Please be aware that we have this criteria in the first line of the document

Ensure that PHY comes out of reset mode and is in a ready state when the PHY reset GPIO is toggled.

Does that really happen on your side?

It comes out of reset at the end of the initialization sequence, right before the reset is permanently being pulled low at the end. It exchanges one MDIO message and then the Reset is pulled low by the jetson, putting it in reset and leaving it there, never to wake up again

That quick MDIO communication seems to be a failure though. The jetson seems to try to read something from the phy twice, which fails and then the Jetson pulls the reset low.

Is the driver of dp83867 also ready when the nvethernet driver is going to do the init sequence?

We had issues with getting DP83867 and based on errors i see it was probably something similar. I didnt read the entire discussion but over weekend i shall go through it and see if i can provide any suggestion that could help or atleast share back what worked for us.
Thanks
-maheshG

1 Like

That would be amazing, thank you!

The module is loaded on boot based on the entry in /etc/modules. That should be enough, right?

We also observed that G5 is not going low after the sequence if it is physically disconnected from the phy.

My best guess: In the absence of a “misconfigured” reset signal, the PHY starts, initialization with the phy works (70% of the time) and the jetson is happy keeping the signal on high.

When the reset is connected to the phy something about the signal makes the phy fail to respond correctly which makes the Jetson decide that it wants to keep it in reset forever.
This is based on the observation that in this case the Jetson tries (and fails) to exchange information with the PHY right before it’s pulled low.

This does not happen when the reset is physically disconnected though…

Hi,

Just to clarify the diagram you shared previously.

From this one I saw reset is from low to high and then low. It means reset should be set to high active.

However, one problem here is the timestamp seems too long. Looks like it took about 90 sec ?

Could you disable 6800000 MGBE node in your device tree if it is not in use?

Also, one more question here as I have asked this one for a while.

What is the exact software error from /3rdparty/canonical/linux-jammy/kernel-source/drivers/net/mdio/of_mdio.c and make that “MDIO device at address %d is missing” error happened?

Have you added some prints in driver and see what is going on?
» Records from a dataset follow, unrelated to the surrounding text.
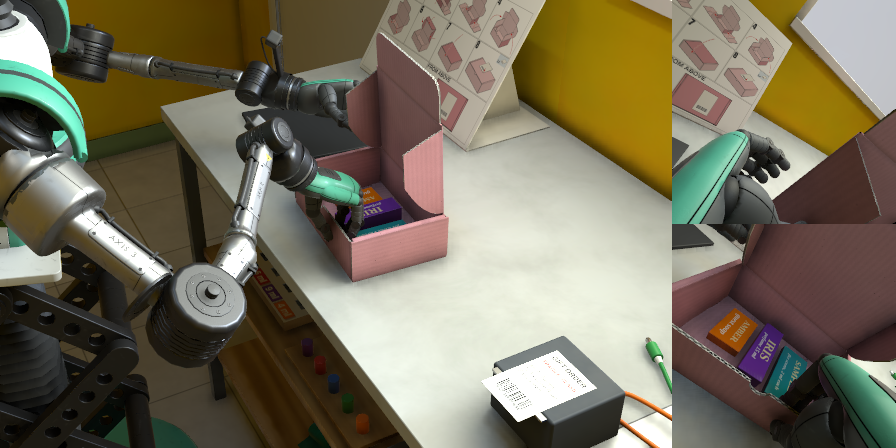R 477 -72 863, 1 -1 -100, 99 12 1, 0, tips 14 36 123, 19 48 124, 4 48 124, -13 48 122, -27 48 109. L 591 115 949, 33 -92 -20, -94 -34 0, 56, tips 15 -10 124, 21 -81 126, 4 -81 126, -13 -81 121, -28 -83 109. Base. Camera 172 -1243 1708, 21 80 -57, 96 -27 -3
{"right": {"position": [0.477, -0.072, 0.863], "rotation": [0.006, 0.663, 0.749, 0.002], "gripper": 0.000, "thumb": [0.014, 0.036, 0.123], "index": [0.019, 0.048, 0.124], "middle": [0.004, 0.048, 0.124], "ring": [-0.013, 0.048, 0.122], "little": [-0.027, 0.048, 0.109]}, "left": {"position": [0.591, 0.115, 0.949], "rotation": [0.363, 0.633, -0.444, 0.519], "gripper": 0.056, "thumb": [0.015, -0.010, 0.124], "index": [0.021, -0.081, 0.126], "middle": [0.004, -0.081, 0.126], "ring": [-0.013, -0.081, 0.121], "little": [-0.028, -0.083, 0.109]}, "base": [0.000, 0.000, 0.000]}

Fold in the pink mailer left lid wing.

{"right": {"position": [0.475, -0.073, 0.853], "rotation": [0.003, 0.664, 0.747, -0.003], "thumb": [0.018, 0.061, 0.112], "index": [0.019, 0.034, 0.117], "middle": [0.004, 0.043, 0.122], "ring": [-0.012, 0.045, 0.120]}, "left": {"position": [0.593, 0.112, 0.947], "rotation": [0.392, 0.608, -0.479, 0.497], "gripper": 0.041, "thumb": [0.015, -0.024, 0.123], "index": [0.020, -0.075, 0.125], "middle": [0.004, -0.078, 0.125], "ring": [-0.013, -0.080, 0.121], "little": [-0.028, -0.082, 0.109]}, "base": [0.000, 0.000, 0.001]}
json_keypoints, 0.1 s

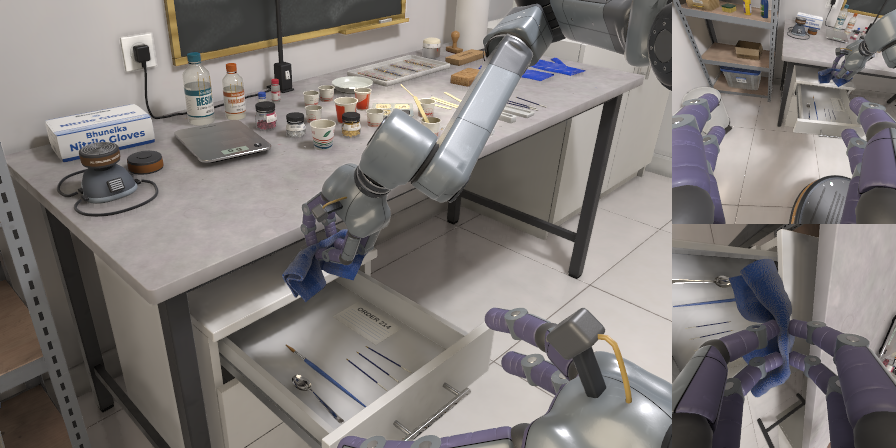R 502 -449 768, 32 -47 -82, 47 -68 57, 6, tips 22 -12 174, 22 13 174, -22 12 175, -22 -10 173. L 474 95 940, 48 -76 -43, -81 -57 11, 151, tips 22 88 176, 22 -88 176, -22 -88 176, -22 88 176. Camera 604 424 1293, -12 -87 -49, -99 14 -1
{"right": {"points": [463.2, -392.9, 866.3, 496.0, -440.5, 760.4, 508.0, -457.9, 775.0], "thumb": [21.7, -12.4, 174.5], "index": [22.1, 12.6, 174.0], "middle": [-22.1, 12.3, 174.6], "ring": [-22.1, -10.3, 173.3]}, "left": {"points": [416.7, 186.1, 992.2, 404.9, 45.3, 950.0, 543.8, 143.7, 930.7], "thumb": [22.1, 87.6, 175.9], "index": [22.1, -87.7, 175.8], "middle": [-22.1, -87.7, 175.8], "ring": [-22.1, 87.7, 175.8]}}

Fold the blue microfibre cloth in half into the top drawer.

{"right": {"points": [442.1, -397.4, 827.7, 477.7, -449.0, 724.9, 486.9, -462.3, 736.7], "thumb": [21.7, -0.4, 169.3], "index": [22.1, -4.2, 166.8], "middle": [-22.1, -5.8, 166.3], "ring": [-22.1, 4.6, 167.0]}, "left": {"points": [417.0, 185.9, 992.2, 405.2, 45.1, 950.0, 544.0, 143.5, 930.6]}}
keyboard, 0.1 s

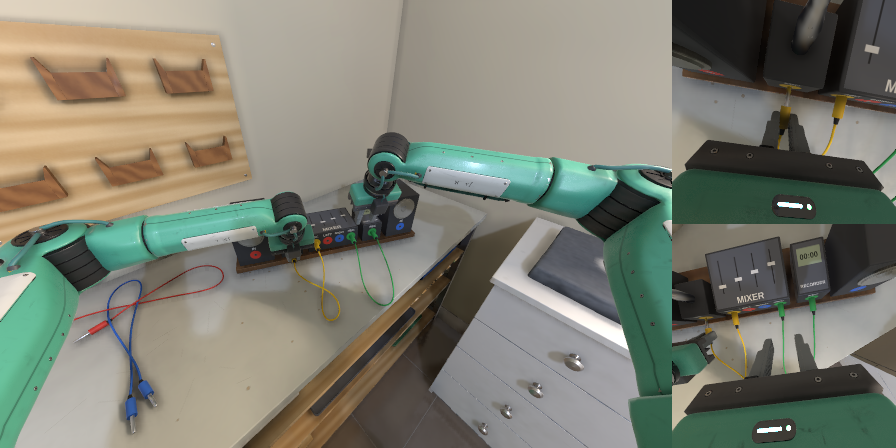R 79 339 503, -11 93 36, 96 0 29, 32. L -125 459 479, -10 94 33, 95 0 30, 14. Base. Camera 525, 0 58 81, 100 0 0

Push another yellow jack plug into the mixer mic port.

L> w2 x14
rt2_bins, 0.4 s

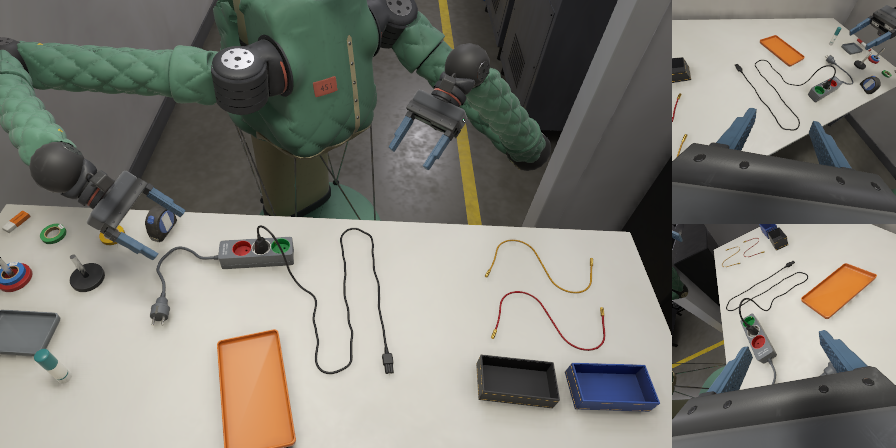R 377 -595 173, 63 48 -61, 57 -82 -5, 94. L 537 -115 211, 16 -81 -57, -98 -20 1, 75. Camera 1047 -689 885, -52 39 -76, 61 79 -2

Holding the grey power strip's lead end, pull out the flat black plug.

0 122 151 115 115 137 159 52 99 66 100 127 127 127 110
Also, for your previous questions about the delay.

reset-delay-us:
    description:
      RESET pulse width in microseconds. It applies to all MDIO devices
      and must therefore be appropriately determined based on all devices
      requirements (maximum value of all per-device RESET pulse widths).
reset-post-delay-us:
    description:
      Delay after reset deassert in microseconds. It applies to all MDIO
      devices and it's determined by how fast all devices are ready for
      communication. This delay happens just before e.g. Ethernet PHY
      type ID auto detection.

We thought we did that, but it turned out we had an overlay in ODMDATA, that overwrote the status with okay again. This is fixed now, but apart from some dmesg error logging related to 6800000 disappearing it did not change anything.
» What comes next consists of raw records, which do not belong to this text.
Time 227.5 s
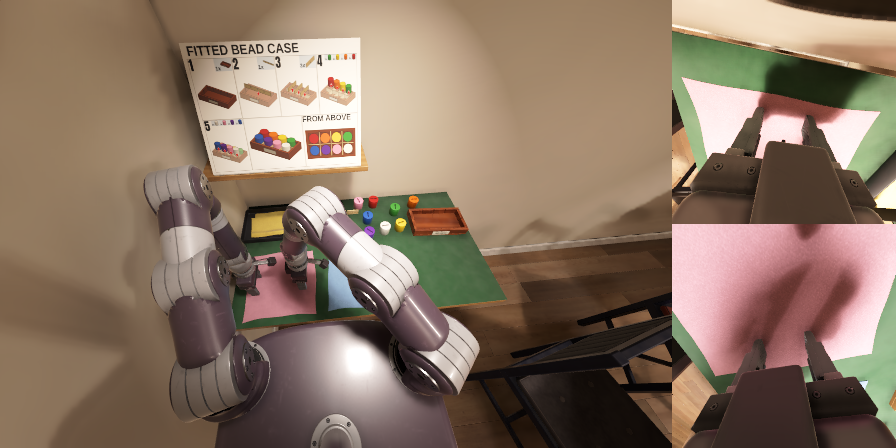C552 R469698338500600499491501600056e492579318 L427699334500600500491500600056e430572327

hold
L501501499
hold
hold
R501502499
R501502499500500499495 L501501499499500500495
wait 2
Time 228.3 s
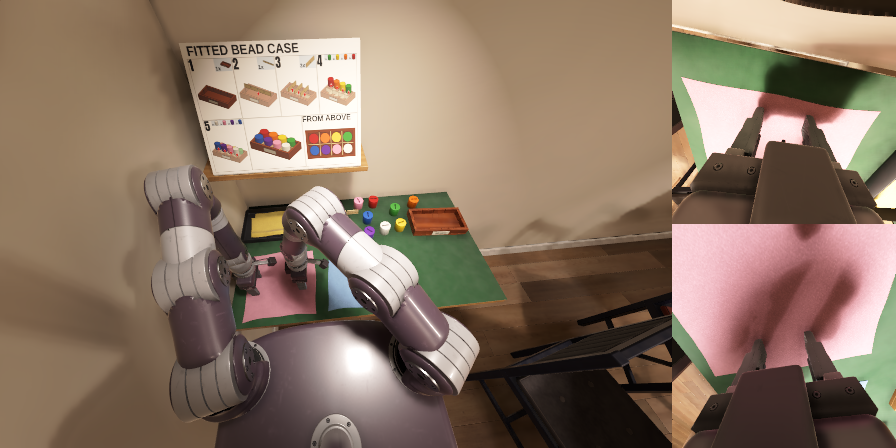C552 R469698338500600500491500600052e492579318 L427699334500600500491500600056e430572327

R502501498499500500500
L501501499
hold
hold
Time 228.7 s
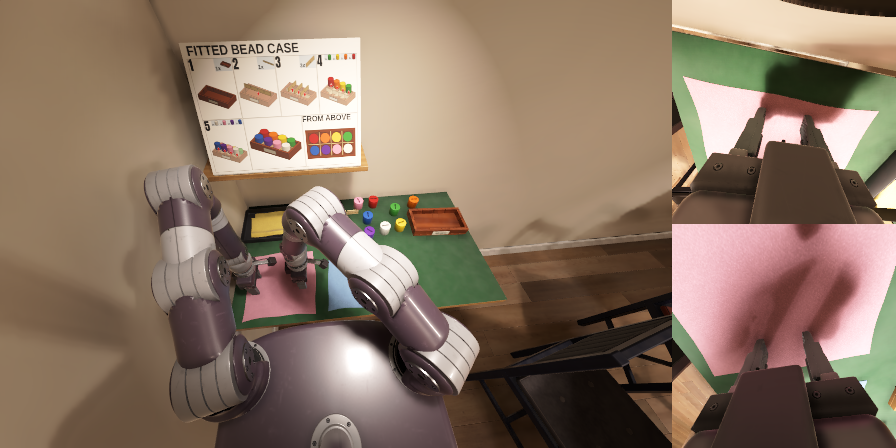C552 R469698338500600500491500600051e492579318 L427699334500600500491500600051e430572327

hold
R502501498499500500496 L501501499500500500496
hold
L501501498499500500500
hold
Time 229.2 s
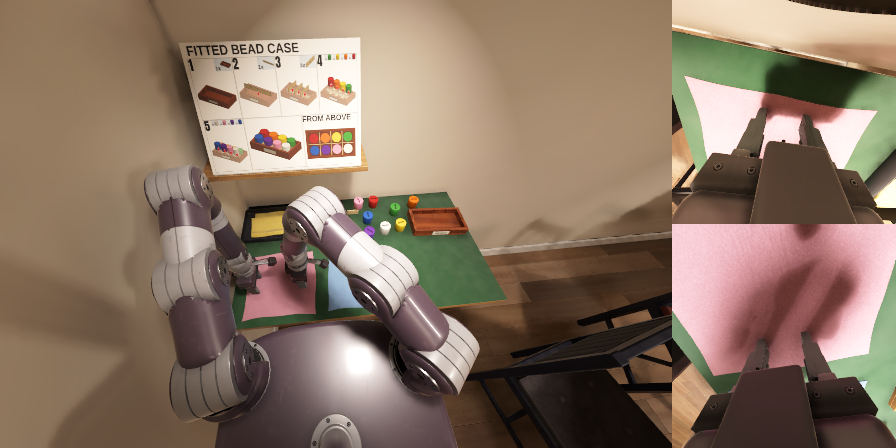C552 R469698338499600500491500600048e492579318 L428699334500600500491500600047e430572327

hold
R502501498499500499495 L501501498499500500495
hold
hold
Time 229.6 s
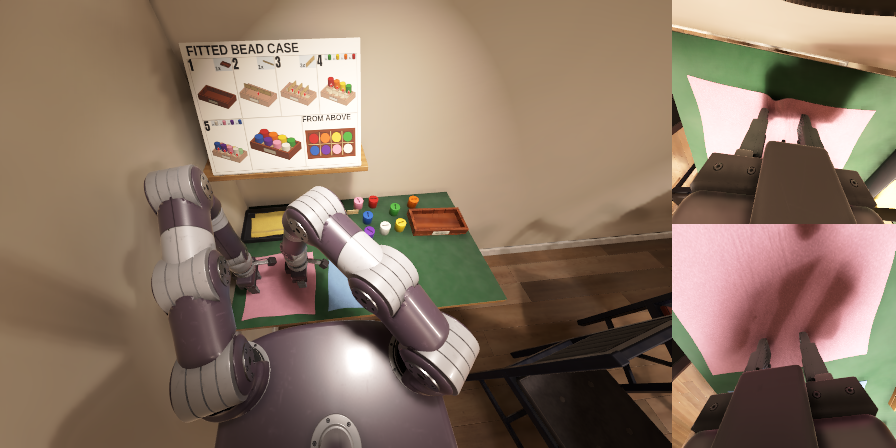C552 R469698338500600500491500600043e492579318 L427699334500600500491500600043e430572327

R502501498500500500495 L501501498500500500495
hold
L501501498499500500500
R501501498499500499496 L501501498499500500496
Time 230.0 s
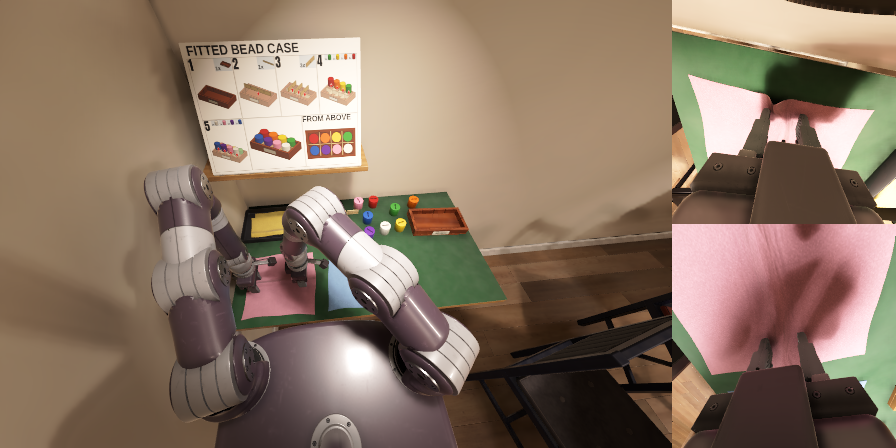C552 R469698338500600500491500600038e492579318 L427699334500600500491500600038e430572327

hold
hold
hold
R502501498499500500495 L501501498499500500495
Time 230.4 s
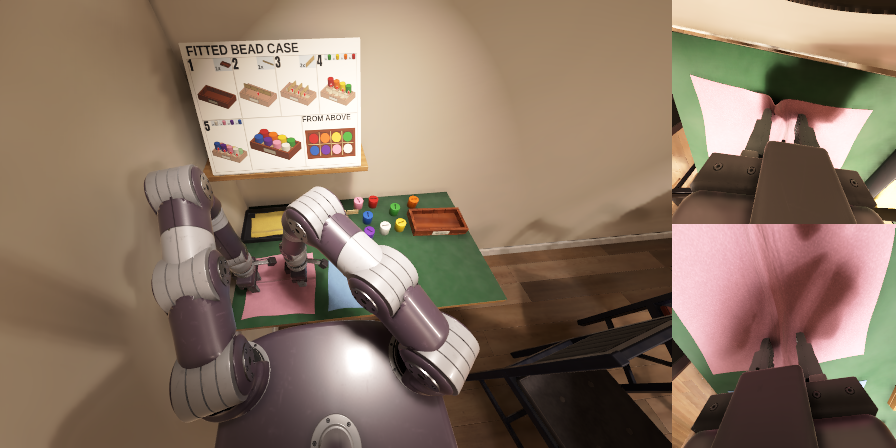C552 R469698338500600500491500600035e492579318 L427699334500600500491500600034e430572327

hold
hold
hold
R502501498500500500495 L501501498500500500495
The interesting part of the reset sequence is just in the very end. If it’s high or low for the 90s before that is not relevant I think.


At the end of the reset sequence we can see some MDIO communication that’s trying to read the id from the PHY, which fails and just returns a bunch of F’s:

We could also find the offending line in the kernel Code (kernel-jammy-source/drivers/net/phy/phy_device.c) and confirmed it with a print statement. See the following code on the very bottom. It has WARNING@231000 prepended, so we can easily grep for these messages:

/**
 * get_phy_c22_id - reads the specified addr for its clause 22 ID.
 * @bus: the target MII bus
 * @addr: PHY address on the MII bus
 * @phy_id: where to store the ID retrieved.
 *
 * Read the 802.3 clause 22 PHY ID from the PHY at @addr on the @bus,
 * placing it in @phy_id. Return zero on successful read and the ID is
 * valid, %-EIO on bus access error, or %-ENODEV if no device responds
 * or invalid ID.
 */
static int get_phy_c22_id(struct mii_bus *bus, int addr, u32 *phy_id)
{
	int phy_reg;

	/* Grab the bits from PHYIR1, and put them in the upper half */
	phy_reg = mdiobus_read(bus, addr, MII_PHYSID1);
	if (phy_reg < 0) {
		/* returning -ENODEV doesn't stop bus scanning */
		return (phy_reg == -EIO || phy_reg == -ENODEV) ? -ENODEV : -EIO;
	}

	*phy_id = phy_reg << 16;

	/* Grab the bits from PHYIR2, and put them in the lower half */
	phy_reg = mdiobus_read(bus, addr, MII_PHYSID2);
	if (phy_reg < 0) {
		/* returning -ENODEV doesn't stop bus scanning */
		return (phy_reg == -EIO || phy_reg == -ENODEV) ? -ENODEV : -EIO;
	}

	*phy_id |= phy_reg;

	/* If the phy_id is mostly Fs, there is no device there */
	if ((*phy_id & 0x1fffffff) == 0x1fffffff) {
		dev_err(&bus->dev, "WARNING@231000: get_phy_c22_id: %p\n", phy_id);	
		return -ENODEV;
	}

	return 0;
}

It handles the exact case we also see in the logic analyzer: Reading the phy ID returns mostly F’s.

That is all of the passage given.